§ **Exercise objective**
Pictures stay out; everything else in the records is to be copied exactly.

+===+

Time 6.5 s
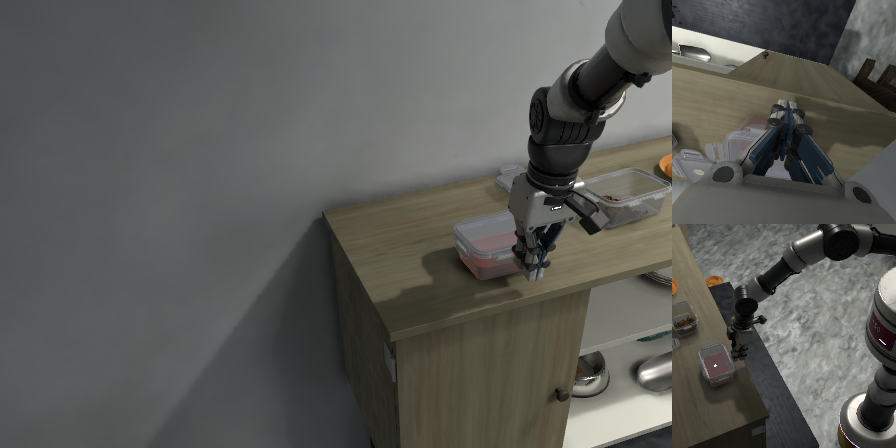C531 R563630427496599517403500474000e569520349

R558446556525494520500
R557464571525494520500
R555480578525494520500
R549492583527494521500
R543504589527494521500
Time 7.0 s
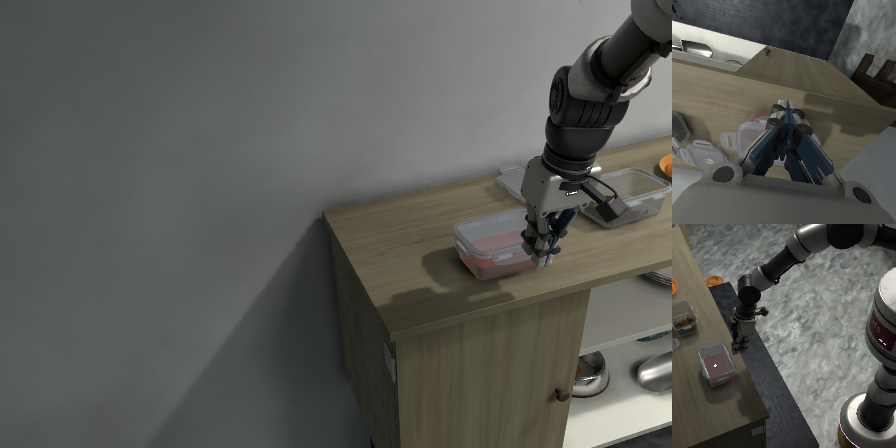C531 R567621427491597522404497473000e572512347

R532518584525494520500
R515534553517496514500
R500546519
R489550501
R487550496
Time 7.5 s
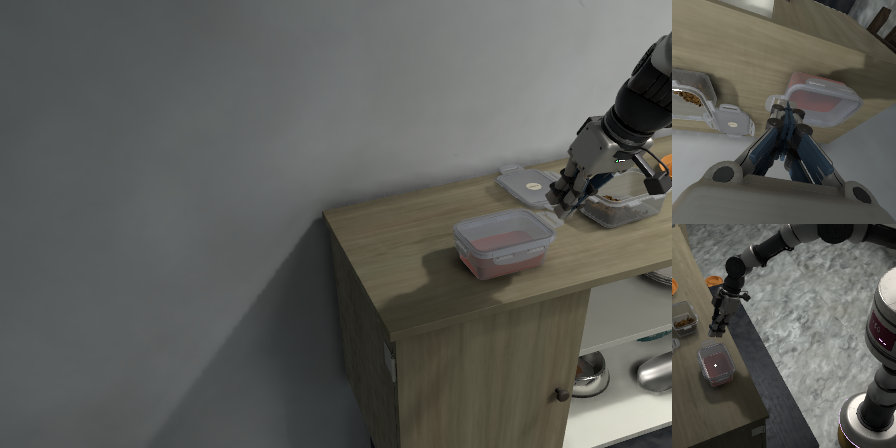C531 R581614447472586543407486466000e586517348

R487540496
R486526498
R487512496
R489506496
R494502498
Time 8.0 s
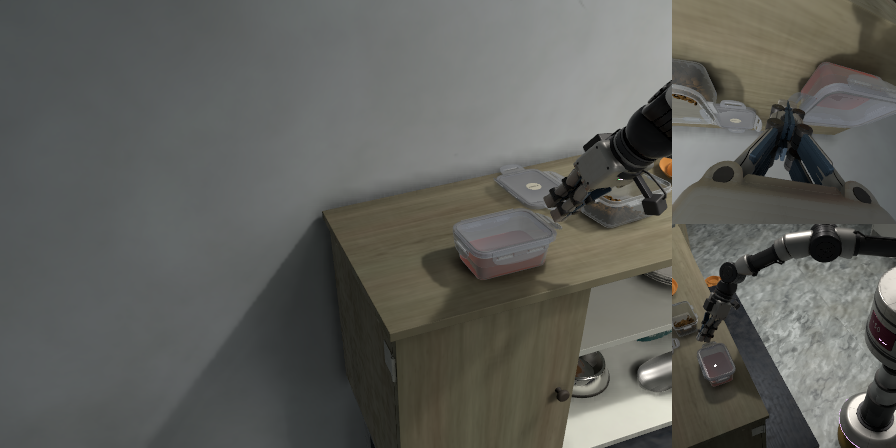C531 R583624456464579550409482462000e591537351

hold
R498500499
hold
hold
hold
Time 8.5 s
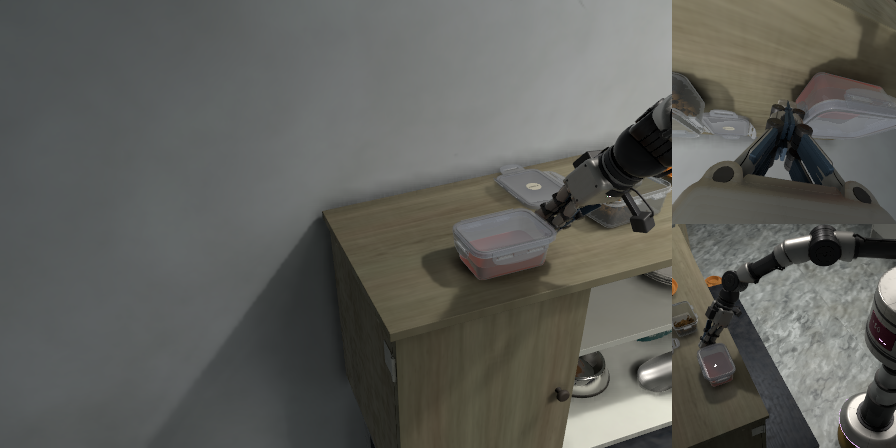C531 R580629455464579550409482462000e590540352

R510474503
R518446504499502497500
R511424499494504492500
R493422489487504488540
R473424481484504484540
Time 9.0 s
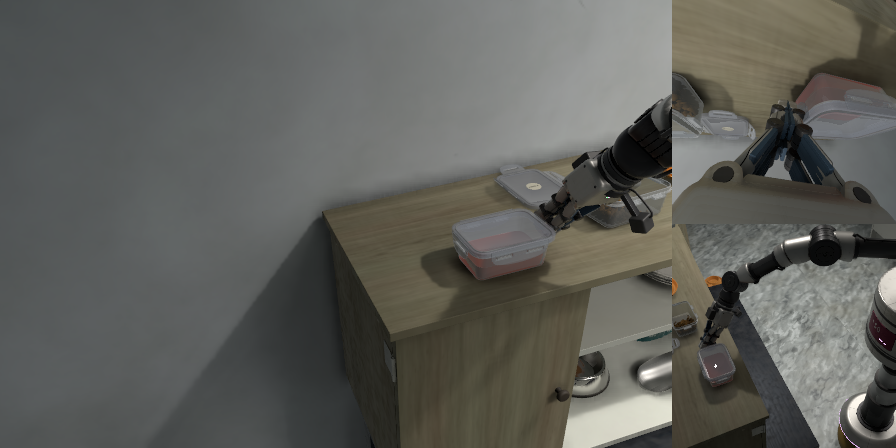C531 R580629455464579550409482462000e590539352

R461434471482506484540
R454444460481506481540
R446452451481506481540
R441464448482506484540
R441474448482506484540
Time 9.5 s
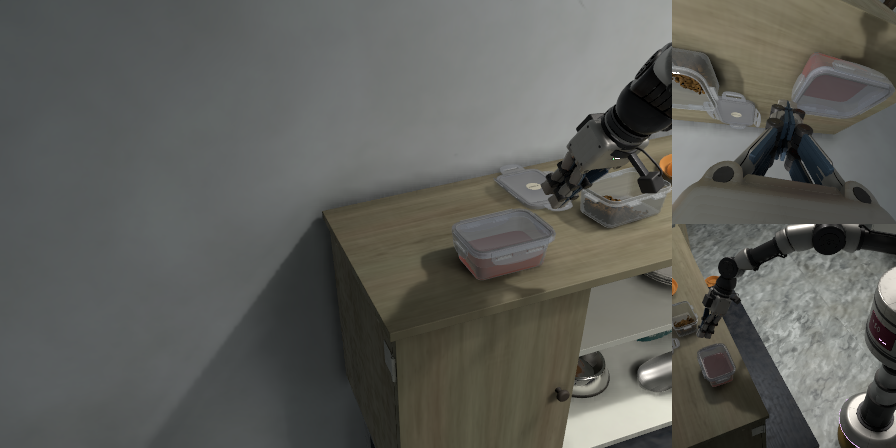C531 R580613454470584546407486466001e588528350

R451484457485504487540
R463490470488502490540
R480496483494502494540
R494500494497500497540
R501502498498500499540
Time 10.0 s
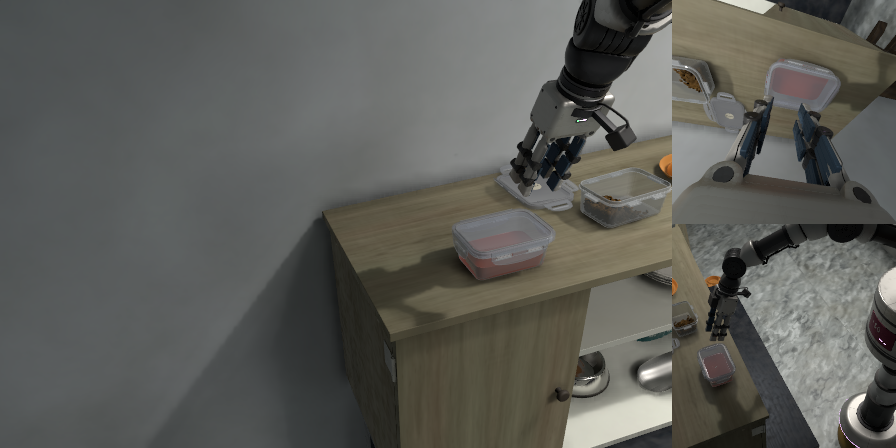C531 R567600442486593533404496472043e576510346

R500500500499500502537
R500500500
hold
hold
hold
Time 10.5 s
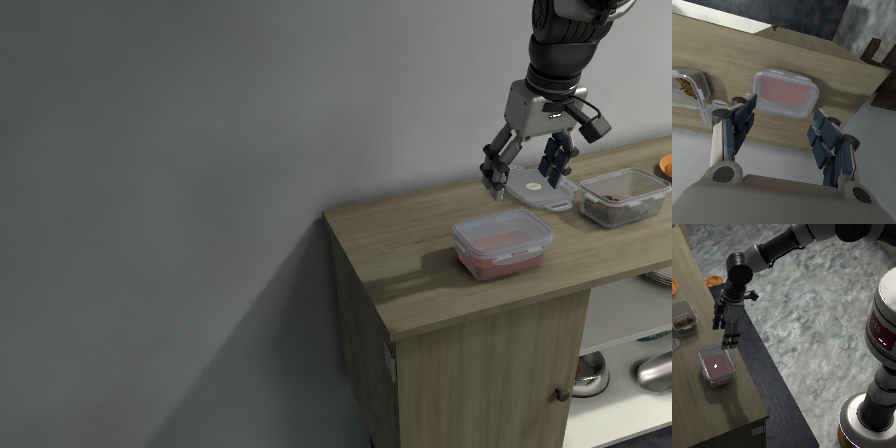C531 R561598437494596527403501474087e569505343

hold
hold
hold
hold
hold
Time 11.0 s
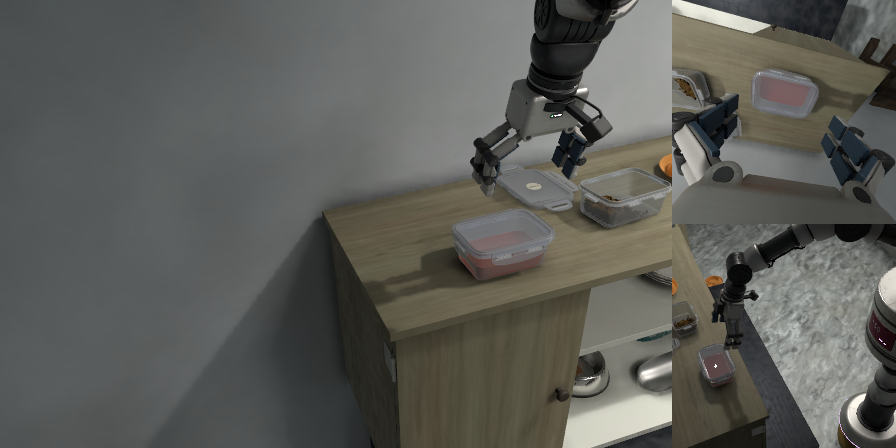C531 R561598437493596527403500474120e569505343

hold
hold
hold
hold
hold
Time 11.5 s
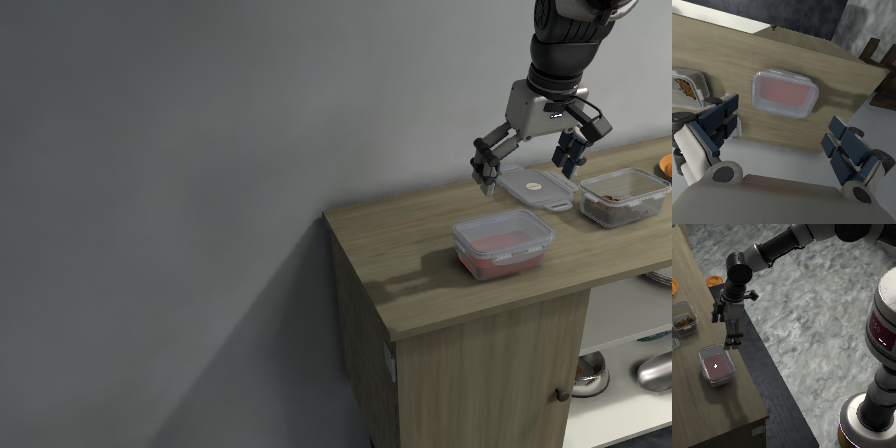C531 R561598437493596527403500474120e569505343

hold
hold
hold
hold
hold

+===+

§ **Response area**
Time 6.5 s
C531 R563630427496599517403500474000e569520349

R558446556525494520500
R557464571525494520500
R555480578525494520500
R549492583527494521500
R543504589527494521500
Time 7.0 s
C531 R567621427491597522404497473000e572512347

R532518584525494520500
R515534553517496514500
R500546519
R489550501
R487550496
Time 7.5 s
C531 R581614447472586543407486466000e586517348

R487540496
R486526498
R487512496
R489506496
R494502498
Time 8.0 s
C531 R583624456464579550409482462000e591537351

hold
R498500499
hold
hold
hold
Time 8.5 s
C531 R580629455464579550409482462000e590540352

R510474503
R518446504499502497500
R511424499494504492500
R493422489487504488540
R473424481484504484540
Time 9.0 s
C531 R580629455464579550409482462000e590539352

R461434471482506484540
R454444460481506481540
R446452451481506481540
R441464448482506484540
R441474448482506484540
Time 9.5 s
C531 R580613454470584546407486466001e588528350

R451484457485504487540
R463490470488502490540
R480496483494502494540
R494500494497500497540
R501502498498500499540
Time 10.0 s
C531 R567600442486593533404496472043e576510346

R500500500499500502537
R500500500
hold
hold
hold
Time 10.5 s
C531 R561598437494596527403501474087e569505343

hold
hold
hold
hold
hold
Time 11.0 s
C531 R561598437493596527403500474120e569505343

hold
hold
hold
hold
hold
Time 11.5 s
C531 R561598437493596527403500474120e569505343

hold
hold
hold
hold
hold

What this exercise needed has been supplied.